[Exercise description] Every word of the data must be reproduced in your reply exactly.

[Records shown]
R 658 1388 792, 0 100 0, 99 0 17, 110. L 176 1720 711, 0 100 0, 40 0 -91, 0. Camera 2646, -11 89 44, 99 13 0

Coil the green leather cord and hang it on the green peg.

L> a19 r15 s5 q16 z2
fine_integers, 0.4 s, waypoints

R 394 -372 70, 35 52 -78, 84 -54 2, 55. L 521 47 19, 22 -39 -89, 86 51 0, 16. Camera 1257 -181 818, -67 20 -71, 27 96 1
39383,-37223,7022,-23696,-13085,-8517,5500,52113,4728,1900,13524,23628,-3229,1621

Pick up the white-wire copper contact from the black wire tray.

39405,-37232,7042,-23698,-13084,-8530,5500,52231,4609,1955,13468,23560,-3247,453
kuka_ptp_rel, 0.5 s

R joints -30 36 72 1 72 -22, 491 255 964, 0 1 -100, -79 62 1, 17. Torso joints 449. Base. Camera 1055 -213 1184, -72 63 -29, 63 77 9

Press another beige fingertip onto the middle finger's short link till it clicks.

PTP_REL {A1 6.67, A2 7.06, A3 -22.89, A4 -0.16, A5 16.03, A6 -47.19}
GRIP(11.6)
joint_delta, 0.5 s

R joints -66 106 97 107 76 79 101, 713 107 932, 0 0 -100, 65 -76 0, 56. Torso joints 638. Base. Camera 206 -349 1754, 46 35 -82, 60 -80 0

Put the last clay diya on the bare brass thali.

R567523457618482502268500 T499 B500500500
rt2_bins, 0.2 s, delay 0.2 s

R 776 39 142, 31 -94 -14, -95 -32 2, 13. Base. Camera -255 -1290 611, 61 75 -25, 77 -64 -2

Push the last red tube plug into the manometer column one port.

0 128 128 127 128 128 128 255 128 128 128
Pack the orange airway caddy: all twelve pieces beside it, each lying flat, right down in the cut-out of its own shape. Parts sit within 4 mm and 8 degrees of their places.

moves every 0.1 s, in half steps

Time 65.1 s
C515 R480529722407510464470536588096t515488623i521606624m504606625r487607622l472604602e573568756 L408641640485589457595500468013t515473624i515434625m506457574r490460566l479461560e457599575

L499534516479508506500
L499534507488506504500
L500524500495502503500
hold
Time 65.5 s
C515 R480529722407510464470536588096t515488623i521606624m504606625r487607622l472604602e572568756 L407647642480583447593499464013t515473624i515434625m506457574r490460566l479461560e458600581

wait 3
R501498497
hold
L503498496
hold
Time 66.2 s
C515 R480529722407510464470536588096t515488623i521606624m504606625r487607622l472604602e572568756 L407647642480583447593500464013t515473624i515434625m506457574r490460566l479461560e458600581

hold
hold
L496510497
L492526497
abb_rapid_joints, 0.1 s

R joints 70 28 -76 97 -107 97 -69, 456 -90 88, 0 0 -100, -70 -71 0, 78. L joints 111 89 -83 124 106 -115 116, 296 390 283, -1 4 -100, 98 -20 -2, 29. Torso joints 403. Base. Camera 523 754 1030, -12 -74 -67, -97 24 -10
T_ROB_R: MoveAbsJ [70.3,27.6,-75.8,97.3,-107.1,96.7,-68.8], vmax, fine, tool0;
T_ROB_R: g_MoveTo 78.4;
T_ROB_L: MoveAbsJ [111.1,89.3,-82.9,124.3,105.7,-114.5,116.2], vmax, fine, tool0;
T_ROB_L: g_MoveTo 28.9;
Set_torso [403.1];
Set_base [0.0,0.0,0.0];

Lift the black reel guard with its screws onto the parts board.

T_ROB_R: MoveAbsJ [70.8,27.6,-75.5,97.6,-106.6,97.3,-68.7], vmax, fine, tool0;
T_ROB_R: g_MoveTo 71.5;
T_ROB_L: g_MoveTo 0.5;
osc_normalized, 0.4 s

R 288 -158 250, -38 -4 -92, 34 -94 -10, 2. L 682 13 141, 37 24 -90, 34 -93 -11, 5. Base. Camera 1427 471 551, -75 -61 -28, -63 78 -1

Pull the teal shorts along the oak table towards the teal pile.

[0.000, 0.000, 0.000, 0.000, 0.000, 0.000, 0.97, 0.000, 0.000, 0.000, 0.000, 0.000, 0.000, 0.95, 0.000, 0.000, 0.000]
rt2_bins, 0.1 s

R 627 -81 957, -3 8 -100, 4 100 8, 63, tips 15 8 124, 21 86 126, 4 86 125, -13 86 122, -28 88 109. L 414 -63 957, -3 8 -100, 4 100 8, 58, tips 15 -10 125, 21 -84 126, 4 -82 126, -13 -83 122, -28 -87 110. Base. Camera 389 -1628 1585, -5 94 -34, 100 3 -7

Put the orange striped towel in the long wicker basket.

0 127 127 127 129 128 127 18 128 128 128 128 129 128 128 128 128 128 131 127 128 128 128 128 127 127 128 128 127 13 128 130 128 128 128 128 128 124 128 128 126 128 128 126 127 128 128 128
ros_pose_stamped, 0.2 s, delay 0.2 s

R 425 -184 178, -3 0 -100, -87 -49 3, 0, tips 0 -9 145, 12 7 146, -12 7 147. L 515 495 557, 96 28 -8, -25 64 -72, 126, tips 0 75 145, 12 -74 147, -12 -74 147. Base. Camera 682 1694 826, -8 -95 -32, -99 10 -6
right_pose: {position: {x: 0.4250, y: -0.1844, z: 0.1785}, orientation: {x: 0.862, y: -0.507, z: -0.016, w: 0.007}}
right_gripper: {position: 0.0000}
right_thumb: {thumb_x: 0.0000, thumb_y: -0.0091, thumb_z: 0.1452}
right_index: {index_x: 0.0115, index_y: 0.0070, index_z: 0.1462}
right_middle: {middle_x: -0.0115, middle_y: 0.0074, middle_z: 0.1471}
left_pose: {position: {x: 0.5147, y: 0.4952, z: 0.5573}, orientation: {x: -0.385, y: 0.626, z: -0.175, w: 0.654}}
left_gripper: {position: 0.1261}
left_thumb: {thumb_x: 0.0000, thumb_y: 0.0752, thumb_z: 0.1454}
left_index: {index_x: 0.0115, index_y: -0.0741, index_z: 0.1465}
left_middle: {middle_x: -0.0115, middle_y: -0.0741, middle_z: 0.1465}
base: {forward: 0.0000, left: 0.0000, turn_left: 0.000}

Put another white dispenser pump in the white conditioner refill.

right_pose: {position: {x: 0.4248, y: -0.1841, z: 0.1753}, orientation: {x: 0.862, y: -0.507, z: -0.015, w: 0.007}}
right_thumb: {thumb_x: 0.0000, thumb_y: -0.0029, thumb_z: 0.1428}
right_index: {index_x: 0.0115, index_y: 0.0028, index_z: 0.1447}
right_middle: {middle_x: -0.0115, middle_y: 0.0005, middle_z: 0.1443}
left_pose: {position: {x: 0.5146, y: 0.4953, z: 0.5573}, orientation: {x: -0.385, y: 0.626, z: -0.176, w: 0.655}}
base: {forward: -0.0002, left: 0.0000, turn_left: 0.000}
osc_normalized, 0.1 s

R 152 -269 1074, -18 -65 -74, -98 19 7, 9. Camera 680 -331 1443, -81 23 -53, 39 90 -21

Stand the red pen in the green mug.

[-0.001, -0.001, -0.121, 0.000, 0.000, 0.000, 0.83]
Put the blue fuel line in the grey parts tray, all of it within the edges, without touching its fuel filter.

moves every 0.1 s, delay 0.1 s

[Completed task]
R 658 1388 792, 0 100 0, 99 0 17, 110. L 176 1720 711, 0 100 0, 40 0 -91, 0. Camera 2646, -11 89 44, 99 13 0

Coil the green leather cord and hang it on the green peg.

L> a19 r15 s5 q16 z2
fine_integers, 0.4 s, waypoints

R 394 -372 70, 35 52 -78, 84 -54 2, 55. L 521 47 19, 22 -39 -89, 86 51 0, 16. Camera 1257 -181 818, -67 20 -71, 27 96 1
39383,-37223,7022,-23696,-13085,-8517,5500,52113,4728,1900,13524,23628,-3229,1621

Pick up the white-wire copper contact from the black wire tray.

39405,-37232,7042,-23698,-13084,-8530,5500,52231,4609,1955,13468,23560,-3247,453
kuka_ptp_rel, 0.5 s

R joints -30 36 72 1 72 -22, 491 255 964, 0 1 -100, -79 62 1, 17. Torso joints 449. Base. Camera 1055 -213 1184, -72 63 -29, 63 77 9

Press another beige fingertip onto the middle finger's short link till it clicks.

PTP_REL {A1 6.67, A2 7.06, A3 -22.89, A4 -0.16, A5 16.03, A6 -47.19}
GRIP(11.6)
joint_delta, 0.5 s

R joints -66 106 97 107 76 79 101, 713 107 932, 0 0 -100, 65 -76 0, 56. Torso joints 638. Base. Camera 206 -349 1754, 46 35 -82, 60 -80 0

Put the last clay diya on the bare brass thali.

R567523457618482502268500 T499 B500500500
rt2_bins, 0.2 s, delay 0.2 s

R 776 39 142, 31 -94 -14, -95 -32 2, 13. Base. Camera -255 -1290 611, 61 75 -25, 77 -64 -2

Push the last red tube plug into the manometer column one port.

0 128 128 127 128 128 128 255 128 128 128
Pack the orange airway caddy: all twelve pieces beside it, each lying flat, right down in the cut-out of its own shape. Parts sit within 4 mm and 8 degrees of their places.

moves every 0.1 s, in half steps

Time 65.1 s
C515 R480529722407510464470536588096t515488623i521606624m504606625r487607622l472604602e573568756 L408641640485589457595500468013t515473624i515434625m506457574r490460566l479461560e457599575

L499534516479508506500
L499534507488506504500
L500524500495502503500
hold
Time 65.5 s
C515 R480529722407510464470536588096t515488623i521606624m504606625r487607622l472604602e572568756 L407647642480583447593499464013t515473624i515434625m506457574r490460566l479461560e458600581

wait 3
R501498497
hold
L503498496
hold
Time 66.2 s
C515 R480529722407510464470536588096t515488623i521606624m504606625r487607622l472604602e572568756 L407647642480583447593500464013t515473624i515434625m506457574r490460566l479461560e458600581

hold
hold
L496510497
L492526497
abb_rapid_joints, 0.1 s

R joints 70 28 -76 97 -107 97 -69, 456 -90 88, 0 0 -100, -70 -71 0, 78. L joints 111 89 -83 124 106 -115 116, 296 390 283, -1 4 -100, 98 -20 -2, 29. Torso joints 403. Base. Camera 523 754 1030, -12 -74 -67, -97 24 -10
T_ROB_R: MoveAbsJ [70.3,27.6,-75.8,97.3,-107.1,96.7,-68.8], vmax, fine, tool0;
T_ROB_R: g_MoveTo 78.4;
T_ROB_L: MoveAbsJ [111.1,89.3,-82.9,124.3,105.7,-114.5,116.2], vmax, fine, tool0;
T_ROB_L: g_MoveTo 28.9;
Set_torso [403.1];
Set_base [0.0,0.0,0.0];

Lift the black reel guard with its screws onto the parts board.

T_ROB_R: MoveAbsJ [70.8,27.6,-75.5,97.6,-106.6,97.3,-68.7], vmax, fine, tool0;
T_ROB_R: g_MoveTo 71.5;
T_ROB_L: g_MoveTo 0.5;
osc_normalized, 0.4 s

R 288 -158 250, -38 -4 -92, 34 -94 -10, 2. L 682 13 141, 37 24 -90, 34 -93 -11, 5. Base. Camera 1427 471 551, -75 -61 -28, -63 78 -1

Pull the teal shorts along the oak table towards the teal pile.

[0.000, 0.000, 0.000, 0.000, 0.000, 0.000, 0.97, 0.000, 0.000, 0.000, 0.000, 0.000, 0.000, 0.95, 0.000, 0.000, 0.000]
rt2_bins, 0.1 s

R 627 -81 957, -3 8 -100, 4 100 8, 63, tips 15 8 124, 21 86 126, 4 86 125, -13 86 122, -28 88 109. L 414 -63 957, -3 8 -100, 4 100 8, 58, tips 15 -10 125, 21 -84 126, 4 -82 126, -13 -83 122, -28 -87 110. Base. Camera 389 -1628 1585, -5 94 -34, 100 3 -7

Put the orange striped towel in the long wicker basket.

0 127 127 127 129 128 127 18 128 128 128 128 129 128 128 128 128 128 131 127 128 128 128 128 127 127 128 128 127 13 128 130 128 128 128 128 128 124 128 128 126 128 128 126 127 128 128 128
ros_pose_stamped, 0.2 s, delay 0.2 s

R 425 -184 178, -3 0 -100, -87 -49 3, 0, tips 0 -9 145, 12 7 146, -12 7 147. L 515 495 557, 96 28 -8, -25 64 -72, 126, tips 0 75 145, 12 -74 147, -12 -74 147. Base. Camera 682 1694 826, -8 -95 -32, -99 10 -6
right_pose: {position: {x: 0.4250, y: -0.1844, z: 0.1785}, orientation: {x: 0.862, y: -0.507, z: -0.016, w: 0.007}}
right_gripper: {position: 0.0000}
right_thumb: {thumb_x: 0.0000, thumb_y: -0.0091, thumb_z: 0.1452}
right_index: {index_x: 0.0115, index_y: 0.0070, index_z: 0.1462}
right_middle: {middle_x: -0.0115, middle_y: 0.0074, middle_z: 0.1471}
left_pose: {position: {x: 0.5147, y: 0.4952, z: 0.5573}, orientation: {x: -0.385, y: 0.626, z: -0.175, w: 0.654}}
left_gripper: {position: 0.1261}
left_thumb: {thumb_x: 0.0000, thumb_y: 0.0752, thumb_z: 0.1454}
left_index: {index_x: 0.0115, index_y: -0.0741, index_z: 0.1465}
left_middle: {middle_x: -0.0115, middle_y: -0.0741, middle_z: 0.1465}
base: {forward: 0.0000, left: 0.0000, turn_left: 0.000}

Put another white dispenser pump in the white conditioner refill.

right_pose: {position: {x: 0.4248, y: -0.1841, z: 0.1753}, orientation: {x: 0.862, y: -0.507, z: -0.015, w: 0.007}}
right_thumb: {thumb_x: 0.0000, thumb_y: -0.0029, thumb_z: 0.1428}
right_index: {index_x: 0.0115, index_y: 0.0028, index_z: 0.1447}
right_middle: {middle_x: -0.0115, middle_y: 0.0005, middle_z: 0.1443}
left_pose: {position: {x: 0.5146, y: 0.4953, z: 0.5573}, orientation: {x: -0.385, y: 0.626, z: -0.176, w: 0.655}}
base: {forward: -0.0002, left: 0.0000, turn_left: 0.000}
osc_normalized, 0.1 s

R 152 -269 1074, -18 -65 -74, -98 19 7, 9. Camera 680 -331 1443, -81 23 -53, 39 90 -21

Stand the red pen in the green mug.

[-0.001, -0.001, -0.121, 0.000, 0.000, 0.000, 0.83]
Put the blue fuel line in the grey parts tray, all of it within the edges, without touching its fuel filter.

moves every 0.1 s, delay 0.1 s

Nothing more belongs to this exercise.